Asking him to share some relevant examples with us gives us a glimpse into the future: “One example comes from the retail space and our collaboration with the famous Spanish clothing company Zara, which has been heavily accused of producing vast amounts of fabric waste. . So we use artificial intelligence to find exactly how many parts need to be produced so that there is no surplus. But it is not enough to analyze market data, it is also necessary to consult local managers. Another example comes from our partnership with a local public health center, UMass Memorial Hospital, which works closely with the University of Massachusetts Medical School.
So we’ve built a system that can, with the help of artificial intelligence, calculate how long a patient will wait in the hospital emergency room, before being accepted for examination and treatment by competent doctors. This, as you will understand, is very important, as some incidents are more urgent than others.” technologytherefore, at the service of the environment and health, but always with our own indications.
At this point, the MIT professor shares something very interesting with us: “Once it occurred to me that, as a woman, when I went to the emergency room, I waited longer than a man. Was this my paranoia or not? The answer was somewhere in between: when the incident was truly urgent, there was no distinction. But if it was middleweight, it existed.” So, algorithms, unlike us, don’t have biases? “They have as many as we give them the right to have,” he replies. “If we give them biased information, they will give us a result It goes on to remind us of the case of the recruitment algorithm created by Amazon in 2018: “Its results were not particularly “fair” for women. The reason was that it was simply an artificial intelligence system trained on a database containing only men”.
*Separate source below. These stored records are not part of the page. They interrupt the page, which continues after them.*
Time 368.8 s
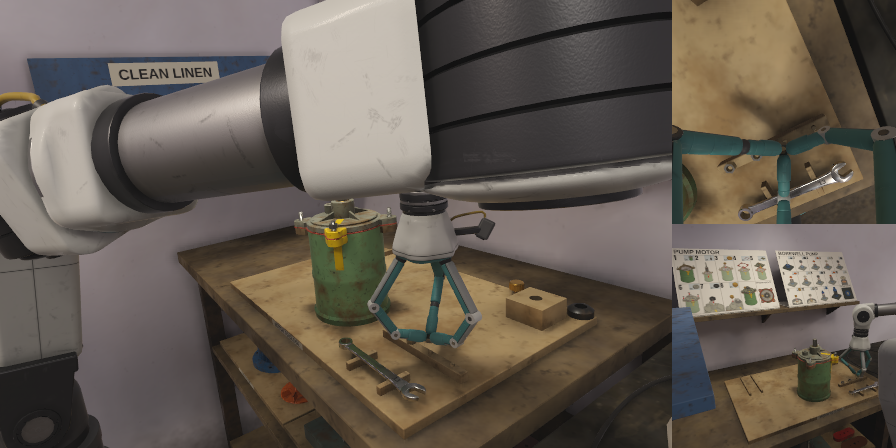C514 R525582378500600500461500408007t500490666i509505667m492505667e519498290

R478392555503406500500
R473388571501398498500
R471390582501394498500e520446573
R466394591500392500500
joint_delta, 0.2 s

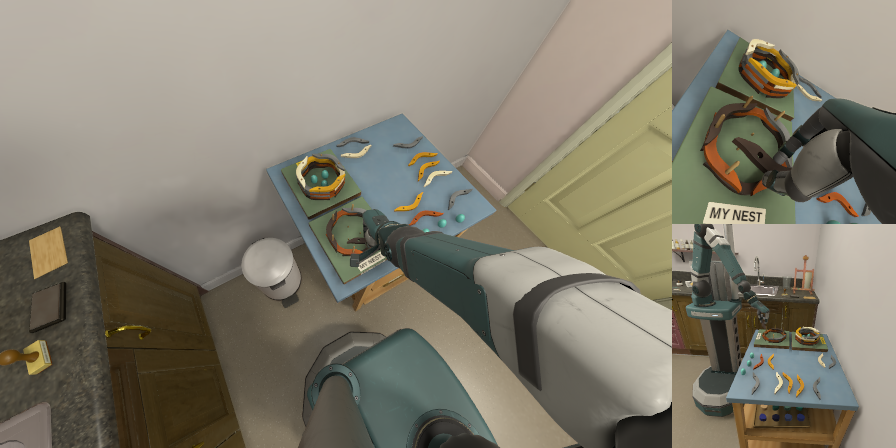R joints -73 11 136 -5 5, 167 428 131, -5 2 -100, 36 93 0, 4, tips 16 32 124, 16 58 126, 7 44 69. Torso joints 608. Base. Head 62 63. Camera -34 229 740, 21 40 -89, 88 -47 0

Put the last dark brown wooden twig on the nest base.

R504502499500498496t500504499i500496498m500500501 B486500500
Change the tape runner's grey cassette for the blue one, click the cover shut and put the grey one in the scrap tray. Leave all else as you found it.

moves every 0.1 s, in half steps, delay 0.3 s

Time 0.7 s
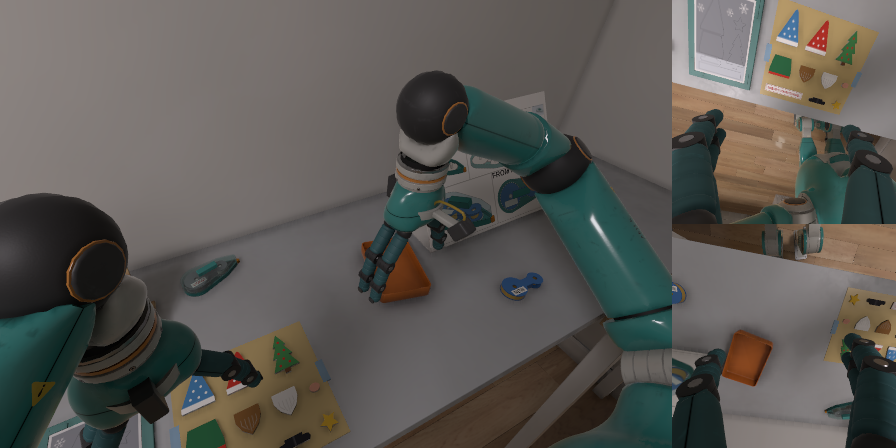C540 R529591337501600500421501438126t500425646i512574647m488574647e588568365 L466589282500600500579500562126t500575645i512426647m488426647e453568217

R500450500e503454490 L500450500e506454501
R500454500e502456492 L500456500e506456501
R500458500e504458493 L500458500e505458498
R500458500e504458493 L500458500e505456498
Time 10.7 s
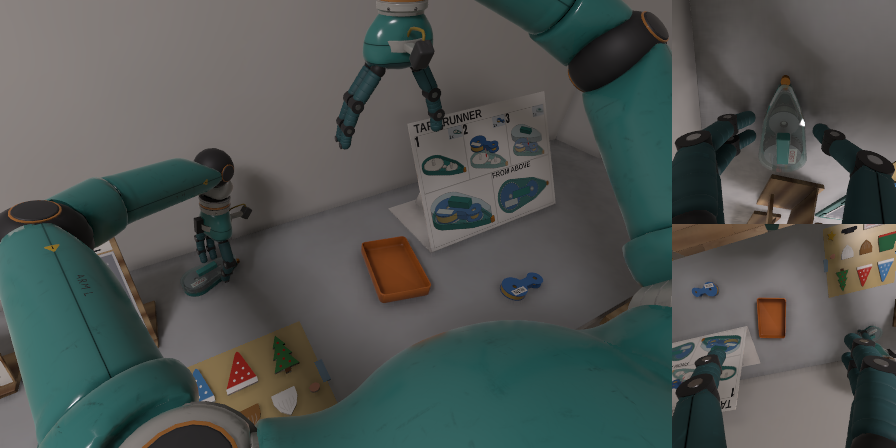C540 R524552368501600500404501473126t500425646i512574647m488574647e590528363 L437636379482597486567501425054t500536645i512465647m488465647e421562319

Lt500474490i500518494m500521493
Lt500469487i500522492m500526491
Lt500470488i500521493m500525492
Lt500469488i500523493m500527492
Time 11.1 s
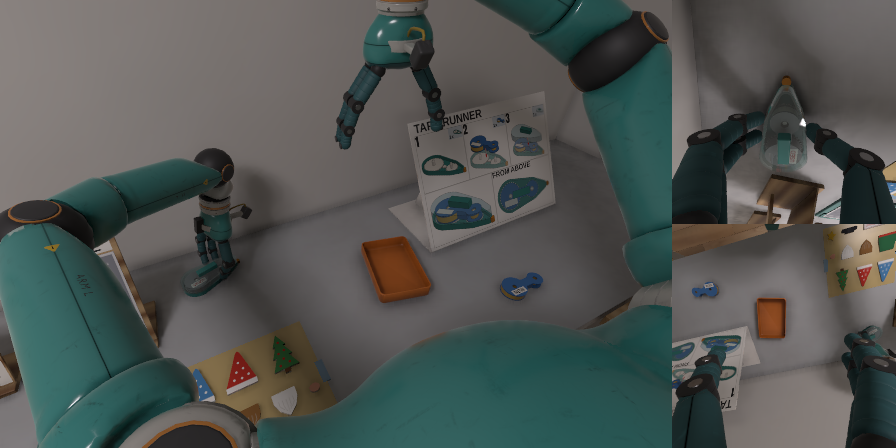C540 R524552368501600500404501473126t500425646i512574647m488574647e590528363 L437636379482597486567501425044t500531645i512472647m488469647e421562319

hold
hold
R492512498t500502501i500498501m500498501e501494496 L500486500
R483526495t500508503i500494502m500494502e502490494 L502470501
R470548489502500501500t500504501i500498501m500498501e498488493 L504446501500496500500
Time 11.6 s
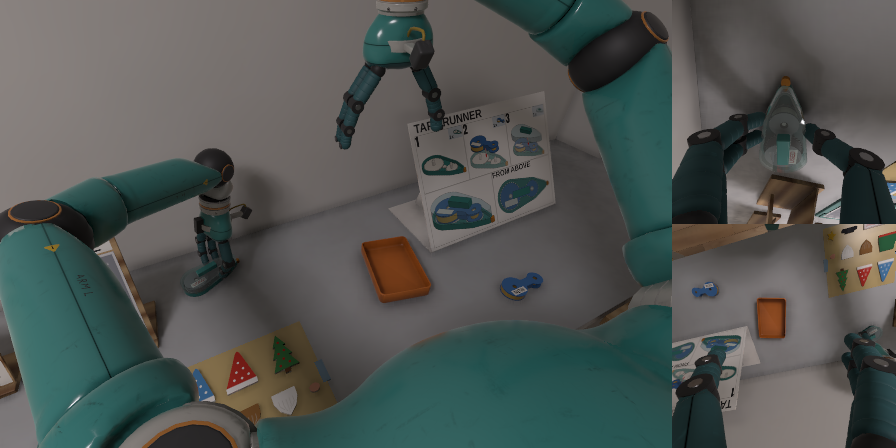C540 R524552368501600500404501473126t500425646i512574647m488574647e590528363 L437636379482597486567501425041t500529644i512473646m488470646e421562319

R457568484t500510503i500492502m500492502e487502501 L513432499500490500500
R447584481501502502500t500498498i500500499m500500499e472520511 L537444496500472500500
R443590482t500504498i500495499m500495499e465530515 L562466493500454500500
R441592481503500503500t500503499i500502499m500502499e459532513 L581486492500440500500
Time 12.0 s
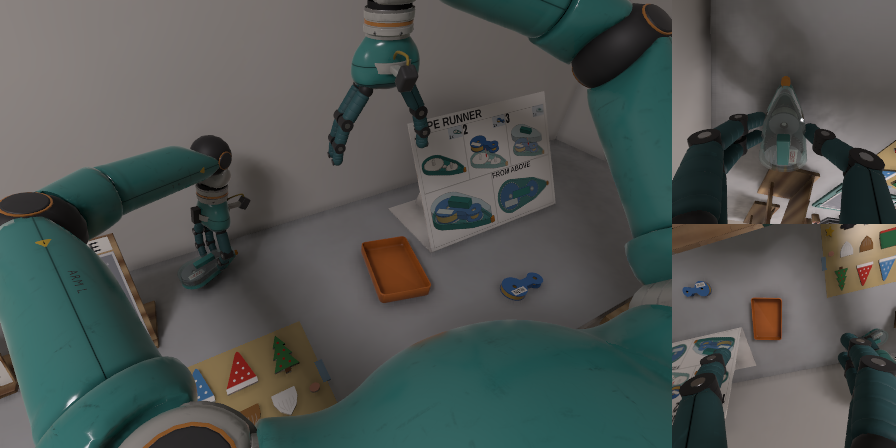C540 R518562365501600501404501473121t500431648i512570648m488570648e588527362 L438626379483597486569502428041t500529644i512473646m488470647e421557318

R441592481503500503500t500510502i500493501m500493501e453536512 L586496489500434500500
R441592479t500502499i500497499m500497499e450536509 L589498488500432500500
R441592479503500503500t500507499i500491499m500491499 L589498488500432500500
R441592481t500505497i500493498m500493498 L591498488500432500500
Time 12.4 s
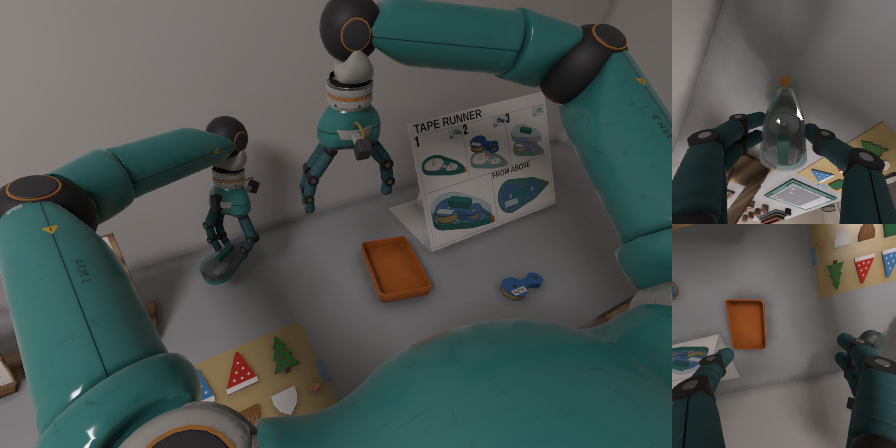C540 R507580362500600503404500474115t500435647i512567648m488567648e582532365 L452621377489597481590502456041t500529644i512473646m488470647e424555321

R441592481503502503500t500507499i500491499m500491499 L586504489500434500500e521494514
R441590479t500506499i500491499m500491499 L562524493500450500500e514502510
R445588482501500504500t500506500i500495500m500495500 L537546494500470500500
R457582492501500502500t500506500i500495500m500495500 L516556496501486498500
In order for the AI to help us properly, we must first help it properly. “It’s a two-way street, as is the case in any rewarding relationship. That’s why our educational goal at MIT has another important pillar that we call “SERC” (Social and Ethical Responsibility of Computing), social and ethical responsibility. It is necessary to train the new generation in the proper use of these tools, otherwise the results can be frightening I cite the example of nuclear power as an example: it can provide energy sufficiency (as is the case in France) but also drive to Hiroshima”.